September 16, 2021 6:19 pm

What is the Fair Credit Reporting Act?

What does it mean to have good or bad credit?

Having good credit means that according to your past creditors, your record is clean. You made payments, and paid off Credit Repair Blueprint your past debts satisfactorily. Having bad credit is just the opposite. Your record shows that you have not paid off your past debts as agreed. This could mean late payments, collections, non-pays etc… This information is held at the “credit bureau”, and is provided to those businesses that request it.

What is the Fair Credit Reporting Act?

The Fair Credit Reporting Act is the federal law that governs credit bureaus. The law was written to protect consumers from the obvious power that credit bureaus can have over their lives.

Do I have a right to know what my credit report says about me?

Yes, the Fair Credit Reporting Act guarantees you that right. This law also gives you the right to obtain a copy of your report for free, with a letter of denial of credit, if that denial of credit was due to information found on your credit report.

What is on my report?

Your credit report contains information about your credit card accounts, loans, charge accounts, and items of public record such as bankruptcies, tax liens, and judgments. It will list each account on record, who the account was with, how much was borrowed, how much was paid, and how timely the payments were made.

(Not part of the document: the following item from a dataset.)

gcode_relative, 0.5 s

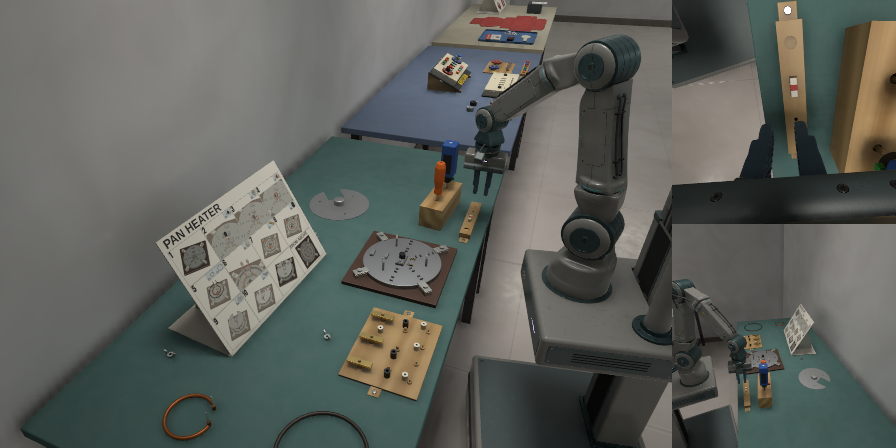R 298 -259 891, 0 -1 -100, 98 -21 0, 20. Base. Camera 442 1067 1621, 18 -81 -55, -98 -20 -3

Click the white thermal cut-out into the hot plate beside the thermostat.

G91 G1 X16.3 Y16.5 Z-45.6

It will also list any accounts sent to collection agencies, accounts not paid in full, and defaulted loans.

Who has access to my report?

According to the Fair Credit Reporting Act, anyone with a “legitimate business need”. However, in most cases the report is only provided to credit grantors, employers or prospective employers, landlords, and insurance underwriters.

Are ALL of my accounts listed on my credit report?

Probably not. Businesses have a right (but not the obligation) to report to any or all credit bureaus, at their discretion. Your previous credit grantors might have reported your credit experience to just one credit bureau, all three large credit bureaus, or they might not have reported it to any credit bureau. However, most large credit grantors report to TRW, TransUnion, or Equifax.

What will it cost me to get a copy of my report?

You can acquire a report from the credit reporting agencies below for free. If you’re located in the United States and Canada, you can do this once a year. You also may obtain a free copy of your report from any credit bureau that provided information that caused you to be turned down for credit.

For complete, up to date information how to receive a copy of your credit report, you may contact the three largest credit bureaus directly at:

TRW (800) 392-1122 Trans Union (714) 738-3800 Equifax (800) 685-1111

This information is provided for informational purposes only. The author assumes No liability. You should retain professional legal or financial assistance if required.